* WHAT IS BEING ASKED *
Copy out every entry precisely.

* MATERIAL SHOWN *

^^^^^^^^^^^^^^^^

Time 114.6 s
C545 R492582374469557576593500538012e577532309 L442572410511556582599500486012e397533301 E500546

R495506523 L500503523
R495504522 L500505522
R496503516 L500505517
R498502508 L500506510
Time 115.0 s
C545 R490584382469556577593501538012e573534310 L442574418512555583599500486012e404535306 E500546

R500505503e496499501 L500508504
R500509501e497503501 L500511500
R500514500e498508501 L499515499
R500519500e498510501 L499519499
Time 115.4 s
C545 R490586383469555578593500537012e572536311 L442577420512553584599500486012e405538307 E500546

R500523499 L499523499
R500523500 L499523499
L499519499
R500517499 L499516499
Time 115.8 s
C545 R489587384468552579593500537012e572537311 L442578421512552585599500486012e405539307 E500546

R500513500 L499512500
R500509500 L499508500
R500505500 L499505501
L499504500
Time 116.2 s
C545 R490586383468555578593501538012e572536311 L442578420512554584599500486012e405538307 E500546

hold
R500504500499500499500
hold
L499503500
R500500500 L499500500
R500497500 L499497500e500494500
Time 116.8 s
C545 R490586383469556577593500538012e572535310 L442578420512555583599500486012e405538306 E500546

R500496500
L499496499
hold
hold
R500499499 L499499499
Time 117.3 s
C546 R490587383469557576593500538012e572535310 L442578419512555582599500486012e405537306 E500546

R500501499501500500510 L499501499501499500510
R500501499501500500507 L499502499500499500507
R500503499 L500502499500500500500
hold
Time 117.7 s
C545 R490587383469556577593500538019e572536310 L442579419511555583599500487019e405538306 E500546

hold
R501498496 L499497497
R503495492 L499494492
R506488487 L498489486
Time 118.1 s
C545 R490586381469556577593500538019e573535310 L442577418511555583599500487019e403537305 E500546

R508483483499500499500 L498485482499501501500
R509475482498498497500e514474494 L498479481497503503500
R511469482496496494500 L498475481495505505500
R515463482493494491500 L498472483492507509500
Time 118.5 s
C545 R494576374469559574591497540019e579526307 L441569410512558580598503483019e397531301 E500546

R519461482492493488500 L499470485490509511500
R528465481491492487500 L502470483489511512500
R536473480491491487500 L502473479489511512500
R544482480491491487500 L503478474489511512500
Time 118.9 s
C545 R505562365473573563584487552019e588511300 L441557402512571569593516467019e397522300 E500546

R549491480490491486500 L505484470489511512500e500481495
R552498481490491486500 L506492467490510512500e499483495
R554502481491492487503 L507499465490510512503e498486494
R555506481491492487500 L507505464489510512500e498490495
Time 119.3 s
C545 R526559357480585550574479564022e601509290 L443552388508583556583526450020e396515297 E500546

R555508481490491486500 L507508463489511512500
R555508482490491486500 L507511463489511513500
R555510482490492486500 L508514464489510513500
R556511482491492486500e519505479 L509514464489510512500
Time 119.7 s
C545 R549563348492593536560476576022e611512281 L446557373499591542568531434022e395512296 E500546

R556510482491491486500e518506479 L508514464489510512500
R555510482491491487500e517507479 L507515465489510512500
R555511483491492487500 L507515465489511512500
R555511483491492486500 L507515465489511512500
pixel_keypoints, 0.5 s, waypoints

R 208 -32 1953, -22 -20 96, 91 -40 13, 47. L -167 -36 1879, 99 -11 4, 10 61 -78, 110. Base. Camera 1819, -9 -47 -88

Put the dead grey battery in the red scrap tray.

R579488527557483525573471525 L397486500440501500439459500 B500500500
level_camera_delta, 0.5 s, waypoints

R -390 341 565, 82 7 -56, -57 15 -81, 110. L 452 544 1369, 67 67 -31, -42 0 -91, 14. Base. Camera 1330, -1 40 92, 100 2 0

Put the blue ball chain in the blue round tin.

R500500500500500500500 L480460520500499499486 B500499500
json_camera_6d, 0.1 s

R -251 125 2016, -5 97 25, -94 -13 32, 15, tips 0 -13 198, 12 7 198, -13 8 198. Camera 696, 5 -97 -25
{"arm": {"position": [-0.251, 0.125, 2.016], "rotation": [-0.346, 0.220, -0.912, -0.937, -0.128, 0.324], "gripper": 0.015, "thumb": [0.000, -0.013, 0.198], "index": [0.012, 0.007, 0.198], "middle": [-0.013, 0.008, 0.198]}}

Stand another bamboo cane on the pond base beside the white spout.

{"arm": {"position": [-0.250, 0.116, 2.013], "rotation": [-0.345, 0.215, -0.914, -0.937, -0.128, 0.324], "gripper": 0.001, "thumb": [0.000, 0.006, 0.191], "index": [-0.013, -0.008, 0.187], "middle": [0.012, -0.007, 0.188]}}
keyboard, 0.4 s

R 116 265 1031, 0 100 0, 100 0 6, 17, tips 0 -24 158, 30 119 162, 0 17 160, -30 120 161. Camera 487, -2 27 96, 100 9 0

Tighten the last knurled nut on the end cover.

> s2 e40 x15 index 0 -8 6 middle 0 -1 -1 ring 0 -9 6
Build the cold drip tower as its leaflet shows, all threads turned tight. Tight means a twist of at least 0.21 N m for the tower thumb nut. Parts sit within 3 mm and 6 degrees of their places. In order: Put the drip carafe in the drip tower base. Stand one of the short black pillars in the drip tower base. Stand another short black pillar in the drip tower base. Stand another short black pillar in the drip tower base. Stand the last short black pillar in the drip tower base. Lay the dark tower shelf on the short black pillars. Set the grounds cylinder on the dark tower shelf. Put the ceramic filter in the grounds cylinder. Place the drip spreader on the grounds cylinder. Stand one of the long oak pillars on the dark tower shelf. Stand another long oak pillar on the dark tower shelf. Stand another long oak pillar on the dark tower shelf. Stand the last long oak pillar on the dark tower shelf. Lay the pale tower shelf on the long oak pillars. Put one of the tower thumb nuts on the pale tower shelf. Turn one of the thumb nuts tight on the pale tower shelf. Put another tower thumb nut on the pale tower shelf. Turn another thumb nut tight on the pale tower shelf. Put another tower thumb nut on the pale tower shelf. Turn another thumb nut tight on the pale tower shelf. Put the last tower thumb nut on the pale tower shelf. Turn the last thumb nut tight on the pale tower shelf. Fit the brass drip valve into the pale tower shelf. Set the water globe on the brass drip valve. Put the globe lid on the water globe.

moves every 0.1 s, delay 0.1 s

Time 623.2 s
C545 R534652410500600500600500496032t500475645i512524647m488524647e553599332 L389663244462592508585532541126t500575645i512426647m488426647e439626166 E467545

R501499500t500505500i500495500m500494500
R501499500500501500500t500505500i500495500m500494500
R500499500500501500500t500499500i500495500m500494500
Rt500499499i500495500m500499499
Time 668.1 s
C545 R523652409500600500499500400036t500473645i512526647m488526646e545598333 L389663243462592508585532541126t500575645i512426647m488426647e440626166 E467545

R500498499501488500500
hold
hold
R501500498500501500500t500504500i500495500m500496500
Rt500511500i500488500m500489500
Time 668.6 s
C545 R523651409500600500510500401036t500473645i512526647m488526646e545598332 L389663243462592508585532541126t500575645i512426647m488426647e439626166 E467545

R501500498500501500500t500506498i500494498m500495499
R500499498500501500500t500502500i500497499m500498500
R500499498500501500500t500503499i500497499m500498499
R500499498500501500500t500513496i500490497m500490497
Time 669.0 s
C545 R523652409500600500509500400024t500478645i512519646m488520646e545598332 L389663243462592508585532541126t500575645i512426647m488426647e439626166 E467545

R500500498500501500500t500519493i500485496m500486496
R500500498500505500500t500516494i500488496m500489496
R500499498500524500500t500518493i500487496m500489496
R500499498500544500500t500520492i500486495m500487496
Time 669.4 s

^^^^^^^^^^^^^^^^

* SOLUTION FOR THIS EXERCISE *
Time 114.6 s
C545 R492582374469557576593500538012e577532309 L442572410511556582599500486012e397533301 E500546

R495506523 L500503523
R495504522 L500505522
R496503516 L500505517
R498502508 L500506510
Time 115.0 s
C545 R490584382469556577593501538012e573534310 L442574418512555583599500486012e404535306 E500546

R500505503e496499501 L500508504
R500509501e497503501 L500511500
R500514500e498508501 L499515499
R500519500e498510501 L499519499
Time 115.4 s
C545 R490586383469555578593500537012e572536311 L442577420512553584599500486012e405538307 E500546

R500523499 L499523499
R500523500 L499523499
L499519499
R500517499 L499516499
Time 115.8 s
C545 R489587384468552579593500537012e572537311 L442578421512552585599500486012e405539307 E500546

R500513500 L499512500
R500509500 L499508500
R500505500 L499505501
L499504500
Time 116.2 s
C545 R490586383468555578593501538012e572536311 L442578420512554584599500486012e405538307 E500546

hold
R500504500499500499500
hold
L499503500
R500500500 L499500500
R500497500 L499497500e500494500
Time 116.8 s
C545 R490586383469556577593500538012e572535310 L442578420512555583599500486012e405538306 E500546

R500496500
L499496499
hold
hold
R500499499 L499499499
Time 117.3 s
C546 R490587383469557576593500538012e572535310 L442578419512555582599500486012e405537306 E500546

R500501499501500500510 L499501499501499500510
R500501499501500500507 L499502499500499500507
R500503499 L500502499500500500500
hold
Time 117.7 s
C545 R490587383469556577593500538019e572536310 L442579419511555583599500487019e405538306 E500546

hold
R501498496 L499497497
R503495492 L499494492
R506488487 L498489486
Time 118.1 s
C545 R490586381469556577593500538019e573535310 L442577418511555583599500487019e403537305 E500546

R508483483499500499500 L498485482499501501500
R509475482498498497500e514474494 L498479481497503503500
R511469482496496494500 L498475481495505505500
R515463482493494491500 L498472483492507509500
Time 118.5 s
C545 R494576374469559574591497540019e579526307 L441569410512558580598503483019e397531301 E500546

R519461482492493488500 L499470485490509511500
R528465481491492487500 L502470483489511512500
R536473480491491487500 L502473479489511512500
R544482480491491487500 L503478474489511512500
Time 118.9 s
C545 R505562365473573563584487552019e588511300 L441557402512571569593516467019e397522300 E500546

R549491480490491486500 L505484470489511512500e500481495
R552498481490491486500 L506492467490510512500e499483495
R554502481491492487503 L507499465490510512503e498486494
R555506481491492487500 L507505464489510512500e498490495
Time 119.3 s
C545 R526559357480585550574479564022e601509290 L443552388508583556583526450020e396515297 E500546

R555508481490491486500 L507508463489511512500
R555508482490491486500 L507511463489511513500
R555510482490492486500 L508514464489510513500
R556511482491492486500e519505479 L509514464489510512500
Time 119.7 s
C545 R549563348492593536560476576022e611512281 L446557373499591542568531434022e395512296 E500546

R556510482491491486500e518506479 L508514464489510512500
R555510482491491487500e517507479 L507515465489510512500
R555511483491492487500 L507515465489511512500
R555511483491492486500 L507515465489511512500
pixel_keypoints, 0.5 s, waypoints

R 208 -32 1953, -22 -20 96, 91 -40 13, 47. L -167 -36 1879, 99 -11 4, 10 61 -78, 110. Base. Camera 1819, -9 -47 -88

Put the dead grey battery in the red scrap tray.

R579488527557483525573471525 L397486500440501500439459500 B500500500
level_camera_delta, 0.5 s, waypoints

R -390 341 565, 82 7 -56, -57 15 -81, 110. L 452 544 1369, 67 67 -31, -42 0 -91, 14. Base. Camera 1330, -1 40 92, 100 2 0

Put the blue ball chain in the blue round tin.

R500500500500500500500 L480460520500499499486 B500499500
json_camera_6d, 0.1 s

R -251 125 2016, -5 97 25, -94 -13 32, 15, tips 0 -13 198, 12 7 198, -13 8 198. Camera 696, 5 -97 -25
{"arm": {"position": [-0.251, 0.125, 2.016], "rotation": [-0.346, 0.220, -0.912, -0.937, -0.128, 0.324], "gripper": 0.015, "thumb": [0.000, -0.013, 0.198], "index": [0.012, 0.007, 0.198], "middle": [-0.013, 0.008, 0.198]}}

Stand another bamboo cane on the pond base beside the white spout.

{"arm": {"position": [-0.250, 0.116, 2.013], "rotation": [-0.345, 0.215, -0.914, -0.937, -0.128, 0.324], "gripper": 0.001, "thumb": [0.000, 0.006, 0.191], "index": [-0.013, -0.008, 0.187], "middle": [0.012, -0.007, 0.188]}}
keyboard, 0.4 s

R 116 265 1031, 0 100 0, 100 0 6, 17, tips 0 -24 158, 30 119 162, 0 17 160, -30 120 161. Camera 487, -2 27 96, 100 9 0

Tighten the last knurled nut on the end cover.

> s2 e40 x15 index 0 -8 6 middle 0 -1 -1 ring 0 -9 6
Build the cold drip tower as its leaflet shows, all threads turned tight. Tight means a twist of at least 0.21 N m for the tower thumb nut. Parts sit within 3 mm and 6 degrees of their places. In order: Put the drip carafe in the drip tower base. Stand one of the short black pillars in the drip tower base. Stand another short black pillar in the drip tower base. Stand another short black pillar in the drip tower base. Stand the last short black pillar in the drip tower base. Lay the dark tower shelf on the short black pillars. Set the grounds cylinder on the dark tower shelf. Put the ceramic filter in the grounds cylinder. Place the drip spreader on the grounds cylinder. Stand one of the long oak pillars on the dark tower shelf. Stand another long oak pillar on the dark tower shelf. Stand another long oak pillar on the dark tower shelf. Stand the last long oak pillar on the dark tower shelf. Lay the pale tower shelf on the long oak pillars. Put one of the tower thumb nuts on the pale tower shelf. Turn one of the thumb nuts tight on the pale tower shelf. Put another tower thumb nut on the pale tower shelf. Turn another thumb nut tight on the pale tower shelf. Put another tower thumb nut on the pale tower shelf. Turn another thumb nut tight on the pale tower shelf. Put the last tower thumb nut on the pale tower shelf. Turn the last thumb nut tight on the pale tower shelf. Fit the brass drip valve into the pale tower shelf. Set the water globe on the brass drip valve. Put the globe lid on the water globe.

moves every 0.1 s, delay 0.1 s

Time 623.2 s
C545 R534652410500600500600500496032t500475645i512524647m488524647e553599332 L389663244462592508585532541126t500575645i512426647m488426647e439626166 E467545

R501499500t500505500i500495500m500494500
R501499500500501500500t500505500i500495500m500494500
R500499500500501500500t500499500i500495500m500494500
Rt500499499i500495500m500499499
Time 668.1 s
C545 R523652409500600500499500400036t500473645i512526647m488526646e545598333 L389663243462592508585532541126t500575645i512426647m488426647e440626166 E467545

R500498499501488500500
hold
hold
R501500498500501500500t500504500i500495500m500496500
Rt500511500i500488500m500489500
Time 668.6 s
C545 R523651409500600500510500401036t500473645i512526647m488526646e545598332 L389663243462592508585532541126t500575645i512426647m488426647e439626166 E467545

R501500498500501500500t500506498i500494498m500495499
R500499498500501500500t500502500i500497499m500498500
R500499498500501500500t500503499i500497499m500498499
R500499498500501500500t500513496i500490497m500490497
Time 669.0 s
C545 R523652409500600500509500400024t500478645i512519646m488520646e545598332 L389663243462592508585532541126t500575645i512426647m488426647e439626166 E467545

R500500498500501500500t500519493i500485496m500486496
R500500498500505500500t500516494i500488496m500489496
R500499498500524500500t500518493i500487496m500489496
R500499498500544500500t500520492i500486495m500487496
Time 669.4 s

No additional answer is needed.